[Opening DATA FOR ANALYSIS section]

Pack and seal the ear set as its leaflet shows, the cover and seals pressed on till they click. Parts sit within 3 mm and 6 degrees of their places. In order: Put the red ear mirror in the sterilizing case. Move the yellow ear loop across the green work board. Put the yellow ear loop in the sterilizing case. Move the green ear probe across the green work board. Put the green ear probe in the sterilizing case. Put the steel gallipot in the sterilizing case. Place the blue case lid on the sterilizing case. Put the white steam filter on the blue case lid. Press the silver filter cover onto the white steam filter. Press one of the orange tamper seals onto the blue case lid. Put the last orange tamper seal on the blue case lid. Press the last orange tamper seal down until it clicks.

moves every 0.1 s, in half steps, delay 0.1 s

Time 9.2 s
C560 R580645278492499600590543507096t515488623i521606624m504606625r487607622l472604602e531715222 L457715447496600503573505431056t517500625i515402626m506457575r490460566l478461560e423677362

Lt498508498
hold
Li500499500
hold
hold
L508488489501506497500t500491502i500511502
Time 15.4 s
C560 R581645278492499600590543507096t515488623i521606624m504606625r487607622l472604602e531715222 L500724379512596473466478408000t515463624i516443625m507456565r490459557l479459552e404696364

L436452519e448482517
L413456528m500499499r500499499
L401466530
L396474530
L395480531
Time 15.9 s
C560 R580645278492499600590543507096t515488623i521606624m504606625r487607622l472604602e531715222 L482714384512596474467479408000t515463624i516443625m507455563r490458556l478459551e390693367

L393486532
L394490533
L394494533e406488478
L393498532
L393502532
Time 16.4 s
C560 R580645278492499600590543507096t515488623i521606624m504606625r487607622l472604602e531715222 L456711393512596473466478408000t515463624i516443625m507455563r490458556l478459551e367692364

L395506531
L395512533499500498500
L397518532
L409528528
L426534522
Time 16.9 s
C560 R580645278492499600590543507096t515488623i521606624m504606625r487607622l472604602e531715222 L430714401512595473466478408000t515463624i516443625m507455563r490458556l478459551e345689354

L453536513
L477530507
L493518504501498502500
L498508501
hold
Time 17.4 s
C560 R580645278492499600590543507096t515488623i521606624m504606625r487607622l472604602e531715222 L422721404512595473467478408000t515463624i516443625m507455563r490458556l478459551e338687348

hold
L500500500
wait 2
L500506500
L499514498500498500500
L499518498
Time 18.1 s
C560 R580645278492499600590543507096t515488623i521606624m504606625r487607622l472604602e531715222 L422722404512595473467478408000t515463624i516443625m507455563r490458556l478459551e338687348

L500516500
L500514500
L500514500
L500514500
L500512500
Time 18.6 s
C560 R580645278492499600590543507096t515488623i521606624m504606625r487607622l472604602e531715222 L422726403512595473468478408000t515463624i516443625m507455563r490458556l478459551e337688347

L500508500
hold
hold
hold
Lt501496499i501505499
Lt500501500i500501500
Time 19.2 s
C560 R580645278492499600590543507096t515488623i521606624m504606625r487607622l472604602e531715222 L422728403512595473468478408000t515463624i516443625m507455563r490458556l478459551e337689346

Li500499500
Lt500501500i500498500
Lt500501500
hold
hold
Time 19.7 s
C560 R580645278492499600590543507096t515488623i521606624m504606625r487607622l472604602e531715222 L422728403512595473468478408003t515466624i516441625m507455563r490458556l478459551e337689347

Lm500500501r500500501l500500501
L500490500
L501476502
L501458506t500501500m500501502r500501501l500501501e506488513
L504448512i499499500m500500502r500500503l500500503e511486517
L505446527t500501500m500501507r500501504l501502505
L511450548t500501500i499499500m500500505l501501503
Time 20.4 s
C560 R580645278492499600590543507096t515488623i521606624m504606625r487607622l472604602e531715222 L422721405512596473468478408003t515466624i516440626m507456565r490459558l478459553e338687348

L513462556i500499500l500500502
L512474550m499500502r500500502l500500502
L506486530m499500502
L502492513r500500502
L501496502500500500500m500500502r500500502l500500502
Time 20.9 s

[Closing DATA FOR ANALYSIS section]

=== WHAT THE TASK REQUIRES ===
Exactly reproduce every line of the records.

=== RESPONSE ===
Pack and seal the ear set as its leaflet shows, the cover and seals pressed on till they click. Parts sit within 3 mm and 6 degrees of their places. In order: Put the red ear mirror in the sterilizing case. Move the yellow ear loop across the green work board. Put the yellow ear loop in the sterilizing case. Move the green ear probe across the green work board. Put the green ear probe in the sterilizing case. Put the steel gallipot in the sterilizing case. Place the blue case lid on the sterilizing case. Put the white steam filter on the blue case lid. Press the silver filter cover onto the white steam filter. Press one of the orange tamper seals onto the blue case lid. Put the last orange tamper seal on the blue case lid. Press the last orange tamper seal down until it clicks.

moves every 0.1 s, in half steps, delay 0.1 s

Time 9.2 s
C560 R580645278492499600590543507096t515488623i521606624m504606625r487607622l472604602e531715222 L457715447496600503573505431056t517500625i515402626m506457575r490460566l478461560e423677362

Lt498508498
hold
Li500499500
hold
hold
L508488489501506497500t500491502i500511502
Time 15.4 s
C560 R581645278492499600590543507096t515488623i521606624m504606625r487607622l472604602e531715222 L500724379512596473466478408000t515463624i516443625m507456565r490459557l479459552e404696364

L436452519e448482517
L413456528m500499499r500499499
L401466530
L396474530
L395480531
Time 15.9 s
C560 R580645278492499600590543507096t515488623i521606624m504606625r487607622l472604602e531715222 L482714384512596474467479408000t515463624i516443625m507455563r490458556l478459551e390693367

L393486532
L394490533
L394494533e406488478
L393498532
L393502532
Time 16.4 s
C560 R580645278492499600590543507096t515488623i521606624m504606625r487607622l472604602e531715222 L456711393512596473466478408000t515463624i516443625m507455563r490458556l478459551e367692364

L395506531
L395512533499500498500
L397518532
L409528528
L426534522
Time 16.9 s
C560 R580645278492499600590543507096t515488623i521606624m504606625r487607622l472604602e531715222 L430714401512595473466478408000t515463624i516443625m507455563r490458556l478459551e345689354

L453536513
L477530507
L493518504501498502500
L498508501
hold
Time 17.4 s
C560 R580645278492499600590543507096t515488623i521606624m504606625r487607622l472604602e531715222 L422721404512595473467478408000t515463624i516443625m507455563r490458556l478459551e338687348

hold
L500500500
wait 2
L500506500
L499514498500498500500
L499518498
Time 18.1 s
C560 R580645278492499600590543507096t515488623i521606624m504606625r487607622l472604602e531715222 L422722404512595473467478408000t515463624i516443625m507455563r490458556l478459551e338687348

L500516500
L500514500
L500514500
L500514500
L500512500
Time 18.6 s
C560 R580645278492499600590543507096t515488623i521606624m504606625r487607622l472604602e531715222 L422726403512595473468478408000t515463624i516443625m507455563r490458556l478459551e337688347

L500508500
hold
hold
hold
Lt501496499i501505499
Lt500501500i500501500
Time 19.2 s
C560 R580645278492499600590543507096t515488623i521606624m504606625r487607622l472604602e531715222 L422728403512595473468478408000t515463624i516443625m507455563r490458556l478459551e337689346

Li500499500
Lt500501500i500498500
Lt500501500
hold
hold
Time 19.7 s
C560 R580645278492499600590543507096t515488623i521606624m504606625r487607622l472604602e531715222 L422728403512595473468478408003t515466624i516441625m507455563r490458556l478459551e337689347

Lm500500501r500500501l500500501
L500490500
L501476502
L501458506t500501500m500501502r500501501l500501501e506488513
L504448512i499499500m500500502r500500503l500500503e511486517
L505446527t500501500m500501507r500501504l501502505
L511450548t500501500i499499500m500500505l501501503
Time 20.4 s
C560 R580645278492499600590543507096t515488623i521606624m504606625r487607622l472604602e531715222 L422721405512596473468478408003t515466624i516440626m507456565r490459558l478459553e338687348

L513462556i500499500l500500502
L512474550m499500502r500500502l500500502
L506486530m499500502
L502492513r500500502
L501496502500500500500m500500502r500500502l500500502
Time 20.9 s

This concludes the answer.